Is A.S.R./B.S.I. Moving Sugar Operations from P.B.L. to Big Creek?
Of equal concern for the Christian Workers Union is a pending move by A.S.R./B.S.I. to transfer its sugar operations from Belize City to the Port of Big Creek. This would mean that the company will instead truck shipments of sugar from Tower Hill to Independence overland as a cost-cutting measure. It also spells the termination of roughly forty stevedores who have been working at the waterfront offloading sugar barges for decades. But is it legal for A.S.R./B.S.I. to simply relocate its Belize City operations in the face of an agreement that was signed between Toledo Enterprises Limited and the Government of Belize back in February 2006? C.W.U. President, Evan ‘Mose’ Hyde also raised that issue during this morning’s press conference.

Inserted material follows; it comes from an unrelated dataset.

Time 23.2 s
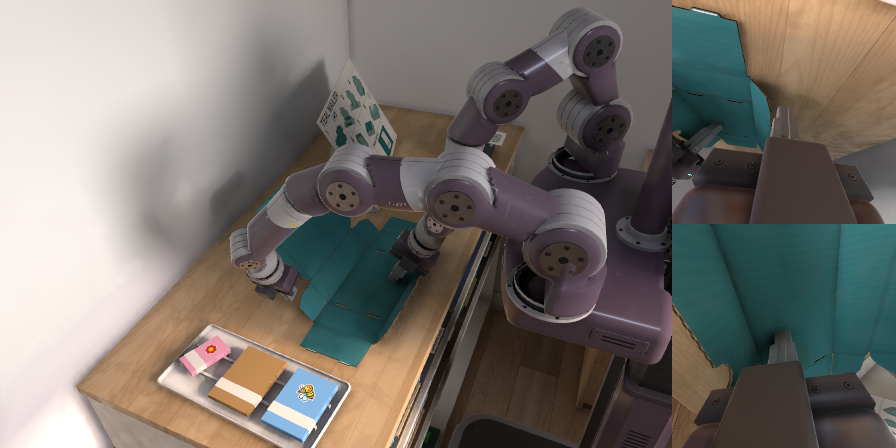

Evan ‘Mose’ Hyde, President, C.W.U.
“Most of you, I believe, are aware that A.S.R. is presently building a storage facility a Big Creek where they intend to relocate their shipping point from Port of Belize to the Big Creek facility. This was confirmed to us for the first time two months ago by the new C.E.O. at P.B.L., Mr. Andy Lane. Even before that, we had been expressing to negotiators from P.B.L. that our members want to sit down and discuss the sugar situation. We have been told incessantly that this is not a matter that they are going to engage in at this point in time. We have gone as far as to write to the prime minister of our country, the honorable John Briceño. We wrote to the prime minister on the twenty-eighth of May and in that letter we described to the prime minister the serious impasse that was developing on the matter of sugar relocation and compensation to our members. We also took the time to describe to the prime minister the situation with our staff and the fact that they were being denied a right to engage on their matters separately. And we also shared with the prime minister a copy of an agreement that we have that was signed in 2006 between the Government of Belize and the ownership group of Big Creek and that agreement was signed to try to quell what was an apparent dispute between P.B.L. and Big Creek and that agreement set out what Big Creek was allowed to ship and what it was not allowed to ship. What we sought from the prime minister was a clarification, an update to have us know well, what does this agreement mean. We have sought legal advice and the legal advice says this agreement is clear that A.S.R. should not be able to move to Big Creek. So if there has been a new agreement, if there has been a dissolution of this agreement, if there’s a new agreement in the works. On behalf of our members, we wanted to know, and for the life of us, we could not understand why the company, P.B.L., would not be advocating with the understanding that this document and this agreement exist. We sought clarification, we were not responded to and we have yet to be responded to.”